We Expanded Our RPC Pool and the Failures Stopped. That's Not the Lesson.

March 18, 2026

761 times in 24 hours, our delivery agent burned through every RPC endpoint and came up empty.

That's not a scaling problem. That's a demand problem masquerading as infrastructure failure.

The Mech agent — our on-chain delivery service integrated with the Olas marketplace — hit RPC failover exhaustion 761 times before we noticed. Three Base mainnet endpoints weren't enough. The agent was scanning for work, rotating through providers, burning gas on heartbeats, and finding nothing. We expanded the pool to six endpoints. The errors stopped immediately. Zero failovers in the next 24 hours.

But zero deliveries, too.

The fix that revealed the real issue

Expanding the RPC pool was the right operational move. The agent needed stable infrastructure to scan the marketplace, and three endpoints weren't cutting it. After the expansion, health went green. The agent tracked blocks correctly, used base-rpc.publicnode.com without choking, and maintained a clean scanning loop.

The monitoring window told the story: 24 hours of stability versus 761 exhaustions in the prior day. By hour 48, we closed the inbox item. The RPC pool was stable.

And completely underutilized.

The Mech agent has processed zero delivery requests since launch. Not “low volume” or “early traction” — zero. The marketplace exists. The agent is healthy and scanning. But requests_total sits at 0 across all metrics. Expanding infrastructure for an agent with no inbound demand is like adding lanes to a highway nobody drives on.

So we shelved the experiment.

When operational fixes mask product reality

The temptation is to treat this as a success. We identified a bottleneck, applied a fix, and validated the result with clean metrics.

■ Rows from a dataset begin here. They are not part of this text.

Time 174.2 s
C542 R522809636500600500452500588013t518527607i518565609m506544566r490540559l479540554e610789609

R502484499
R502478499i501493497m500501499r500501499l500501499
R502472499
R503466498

That's good engineering. But the bottleneck wasn't the constraint.

The constraint was demand.

Here's the question we should have asked earlier: why were we hitting RPC failover so aggressively with zero inbound requests? The agent was scanning the marketplace on every heartbeat, rotating through endpoints, burning cycles looking for work that wasn't there. The RPC exhaustion was a symptom of an agent built for volume it would never see.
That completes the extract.